In this talk I extend the grounding idea to a simulated virtual world: an environment which an agent can perceive, explore and interact with.

More specifically, a neural-network-based agent is trained -- using distributed deep reinforcement learning -- to associate words and phrases with things that it learns to see and do in the virtual world.The world is 3D, built in Unity, and contains recognisable objects, including some from the ShapeNet repository of assets.

One of the difficulties in training such networks is that they have a tendency to overfit to their training data, so first we’ll demonstrate how the interactive, first-person perspective of an agent provides it with a particular inductive bias that helps it to generalize to out-of-distribution settings. Another difficulty is that training the agents typically requires a huge number of training examples, so we’ll show how meta-learning can be used to teach the agents to bind words to objects in a one-shot setting. Moreover, the agent is able to combine its knowledge of words obtained one-shot with its stable knowledge of word meanings learned over many episodes, providing a form of grounded language learning which is both “fast and slow”.

Joint work with Felix Hill.

Bio :

Stephen Clark is a Research Scientist at DeepMind, and an Honorary Professor at Queen Mary University of London. Previously he spent 18 years working at UK universities, first as a postdoctoral researcher at the University of Edinburgh; then as a member of Faculty at the Oxford University Department of Computer Science, and a Fellow of Keble College, Oxford; and finally as a member of Faculty at the University of Cambridge Department of Computer Science and Technology.
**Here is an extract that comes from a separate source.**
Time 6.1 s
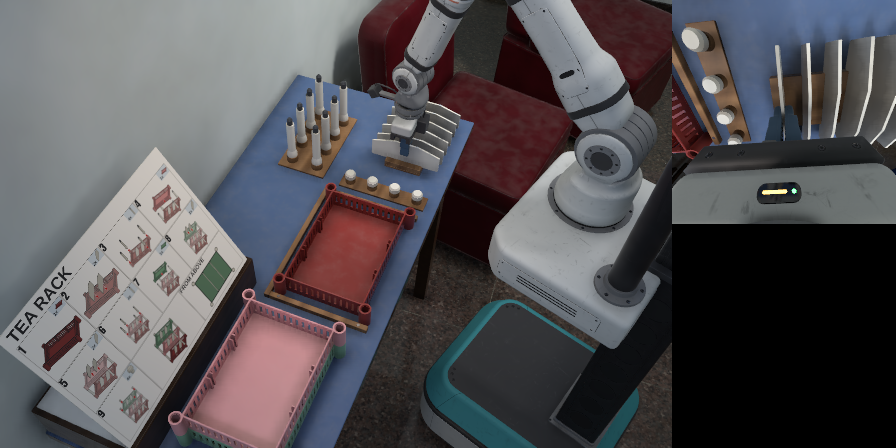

He holds a PhD in Computer Science and Artificial Intelligence from the University of Sussex, and an MA in Philosophy from Gonville and Caius College, Cambridge. He carries out research at the intersection of Computational Linguistics and Machine Learning, with much of his previous work focusing on the syntactic and semantic analysis of natural language text (including an ERC Starting Grant on compositional distributional models of meaning). His current research focus is the acquisition of language by artificial agents in the context of realistic virtual environments.